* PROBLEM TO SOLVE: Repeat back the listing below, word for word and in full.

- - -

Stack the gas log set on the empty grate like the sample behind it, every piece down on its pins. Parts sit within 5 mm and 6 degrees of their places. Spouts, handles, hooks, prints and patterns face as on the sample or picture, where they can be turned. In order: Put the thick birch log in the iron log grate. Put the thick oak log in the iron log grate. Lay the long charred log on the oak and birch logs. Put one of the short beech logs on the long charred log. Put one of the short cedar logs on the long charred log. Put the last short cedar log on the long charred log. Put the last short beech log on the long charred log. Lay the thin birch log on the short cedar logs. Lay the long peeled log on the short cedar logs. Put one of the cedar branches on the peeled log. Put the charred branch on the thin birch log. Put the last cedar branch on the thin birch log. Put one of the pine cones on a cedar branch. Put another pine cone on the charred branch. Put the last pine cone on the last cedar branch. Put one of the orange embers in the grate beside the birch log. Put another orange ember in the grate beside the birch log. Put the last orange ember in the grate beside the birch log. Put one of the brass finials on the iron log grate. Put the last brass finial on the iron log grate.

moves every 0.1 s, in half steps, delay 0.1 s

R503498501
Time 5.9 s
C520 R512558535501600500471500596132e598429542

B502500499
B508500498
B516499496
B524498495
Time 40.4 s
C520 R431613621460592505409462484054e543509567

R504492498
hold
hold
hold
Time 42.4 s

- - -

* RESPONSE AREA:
Stack the gas log set on the empty grate like the sample behind it, every piece down on its pins. Parts sit within 5 mm and 6 degrees of their places. Spouts, handles, hooks, prints and patterns face as on the sample or picture, where they can be turned. In order: Put the thick birch log in the iron log grate. Put the thick oak log in the iron log grate. Lay the long charred log on the oak and birch logs. Put one of the short beech logs on the long charred log. Put one of the short cedar logs on the long charred log. Put the last short cedar log on the long charred log. Put the last short beech log on the long charred log. Lay the thin birch log on the short cedar logs. Lay the long peeled log on the short cedar logs. Put one of the cedar branches on the peeled log. Put the charred branch on the thin birch log. Put the last cedar branch on the thin birch log. Put one of the pine cones on a cedar branch. Put another pine cone on the charred branch. Put the last pine cone on the last cedar branch. Put one of the orange embers in the grate beside the birch log. Put another orange ember in the grate beside the birch log. Put the last orange ember in the grate beside the birch log. Put one of the brass finials on the iron log grate. Put the last brass finial on the iron log grate.

moves every 0.1 s, in half steps, delay 0.1 s

R503498501
Time 5.9 s
C520 R512558535501600500471500596132e598429542

B502500499
B508500498
B516499496
B524498495
Time 40.4 s
C520 R431613621460592505409462484054e543509567

R504492498
hold
hold
hold
Time 42.4 s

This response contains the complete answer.